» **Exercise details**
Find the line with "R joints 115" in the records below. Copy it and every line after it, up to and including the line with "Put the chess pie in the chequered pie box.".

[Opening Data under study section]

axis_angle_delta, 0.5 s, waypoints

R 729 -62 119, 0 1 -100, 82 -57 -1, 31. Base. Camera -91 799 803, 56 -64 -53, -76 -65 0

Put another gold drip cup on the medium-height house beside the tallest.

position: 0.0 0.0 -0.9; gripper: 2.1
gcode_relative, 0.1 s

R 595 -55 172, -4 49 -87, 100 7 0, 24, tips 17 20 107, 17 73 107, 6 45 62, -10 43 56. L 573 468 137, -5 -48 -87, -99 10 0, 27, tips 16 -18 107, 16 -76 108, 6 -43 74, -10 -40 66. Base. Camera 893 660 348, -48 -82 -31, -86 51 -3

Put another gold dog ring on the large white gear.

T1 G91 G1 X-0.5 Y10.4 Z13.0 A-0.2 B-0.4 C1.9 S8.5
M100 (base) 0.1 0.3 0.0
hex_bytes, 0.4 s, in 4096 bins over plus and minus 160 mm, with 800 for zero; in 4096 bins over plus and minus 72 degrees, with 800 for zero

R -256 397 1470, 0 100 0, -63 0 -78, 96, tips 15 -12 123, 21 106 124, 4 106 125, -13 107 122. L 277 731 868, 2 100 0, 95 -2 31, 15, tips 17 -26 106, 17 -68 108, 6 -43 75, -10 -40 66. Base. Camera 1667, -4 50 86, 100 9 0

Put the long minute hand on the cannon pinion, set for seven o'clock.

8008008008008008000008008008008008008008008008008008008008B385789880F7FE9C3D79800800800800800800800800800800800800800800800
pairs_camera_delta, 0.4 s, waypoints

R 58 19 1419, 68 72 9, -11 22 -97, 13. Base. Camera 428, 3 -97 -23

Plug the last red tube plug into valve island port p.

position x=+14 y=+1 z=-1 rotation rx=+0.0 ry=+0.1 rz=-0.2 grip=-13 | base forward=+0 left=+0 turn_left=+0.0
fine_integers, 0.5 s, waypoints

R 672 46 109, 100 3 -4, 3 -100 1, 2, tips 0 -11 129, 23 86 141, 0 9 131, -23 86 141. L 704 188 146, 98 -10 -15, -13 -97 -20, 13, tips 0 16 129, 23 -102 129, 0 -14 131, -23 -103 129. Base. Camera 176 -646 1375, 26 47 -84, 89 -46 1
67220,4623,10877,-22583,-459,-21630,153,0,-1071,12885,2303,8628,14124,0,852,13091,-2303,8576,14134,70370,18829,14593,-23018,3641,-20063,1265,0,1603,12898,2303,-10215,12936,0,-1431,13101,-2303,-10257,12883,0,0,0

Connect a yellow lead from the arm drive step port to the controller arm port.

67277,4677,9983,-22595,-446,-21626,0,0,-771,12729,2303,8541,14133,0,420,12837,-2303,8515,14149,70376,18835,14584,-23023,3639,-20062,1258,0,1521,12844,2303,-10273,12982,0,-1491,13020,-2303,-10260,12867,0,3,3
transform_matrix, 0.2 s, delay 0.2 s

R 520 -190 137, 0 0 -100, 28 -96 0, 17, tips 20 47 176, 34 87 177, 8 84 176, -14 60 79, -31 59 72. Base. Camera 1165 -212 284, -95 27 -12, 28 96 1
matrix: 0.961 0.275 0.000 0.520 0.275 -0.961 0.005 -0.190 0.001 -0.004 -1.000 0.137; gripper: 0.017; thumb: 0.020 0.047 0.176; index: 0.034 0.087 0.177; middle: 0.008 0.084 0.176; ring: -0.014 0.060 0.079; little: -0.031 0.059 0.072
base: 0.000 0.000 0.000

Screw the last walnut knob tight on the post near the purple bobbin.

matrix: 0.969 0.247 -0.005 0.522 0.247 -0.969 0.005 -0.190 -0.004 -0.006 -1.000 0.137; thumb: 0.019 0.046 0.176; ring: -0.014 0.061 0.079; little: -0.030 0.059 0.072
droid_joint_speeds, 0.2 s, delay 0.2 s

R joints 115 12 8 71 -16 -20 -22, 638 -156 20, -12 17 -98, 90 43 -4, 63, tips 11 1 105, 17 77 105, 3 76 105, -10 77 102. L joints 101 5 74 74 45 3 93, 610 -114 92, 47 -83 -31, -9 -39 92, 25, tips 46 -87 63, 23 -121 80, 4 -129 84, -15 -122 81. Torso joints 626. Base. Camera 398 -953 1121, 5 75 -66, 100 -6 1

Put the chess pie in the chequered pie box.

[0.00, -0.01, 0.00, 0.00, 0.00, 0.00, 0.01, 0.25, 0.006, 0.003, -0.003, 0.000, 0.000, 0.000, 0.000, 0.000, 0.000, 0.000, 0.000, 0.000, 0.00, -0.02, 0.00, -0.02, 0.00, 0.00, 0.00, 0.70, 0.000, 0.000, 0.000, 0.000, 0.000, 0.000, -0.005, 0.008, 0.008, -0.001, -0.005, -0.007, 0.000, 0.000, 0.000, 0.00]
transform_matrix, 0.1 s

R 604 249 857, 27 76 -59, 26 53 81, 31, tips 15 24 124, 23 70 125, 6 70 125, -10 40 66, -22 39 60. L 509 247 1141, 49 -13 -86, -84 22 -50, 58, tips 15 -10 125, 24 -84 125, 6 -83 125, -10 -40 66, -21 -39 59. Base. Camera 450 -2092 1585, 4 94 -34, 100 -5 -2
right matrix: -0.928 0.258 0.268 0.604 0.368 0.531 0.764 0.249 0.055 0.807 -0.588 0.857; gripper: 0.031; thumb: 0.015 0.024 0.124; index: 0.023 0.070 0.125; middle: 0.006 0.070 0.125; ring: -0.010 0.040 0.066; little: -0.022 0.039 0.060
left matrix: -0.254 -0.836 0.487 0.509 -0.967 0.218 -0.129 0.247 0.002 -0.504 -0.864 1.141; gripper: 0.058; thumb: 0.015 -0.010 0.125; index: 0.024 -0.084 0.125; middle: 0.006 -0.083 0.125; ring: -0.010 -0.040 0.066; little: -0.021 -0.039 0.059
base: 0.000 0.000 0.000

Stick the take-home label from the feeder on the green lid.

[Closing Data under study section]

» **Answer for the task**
R joints 115 12 8 71 -16 -20 -22, 638 -156 20, -12 17 -98, 90 43 -4, 63, tips 11 1 105, 17 77 105, 3 76 105, -10 77 102. L joints 101 5 74 74 45 3 93, 610 -114 92, 47 -83 -31, -9 -39 92, 25, tips 46 -87 63, 23 -121 80, 4 -129 84, -15 -122 81. Torso joints 626. Base. Camera 398 -953 1121, 5 75 -66, 100 -6 1

Put the chess pie in the chequered pie box.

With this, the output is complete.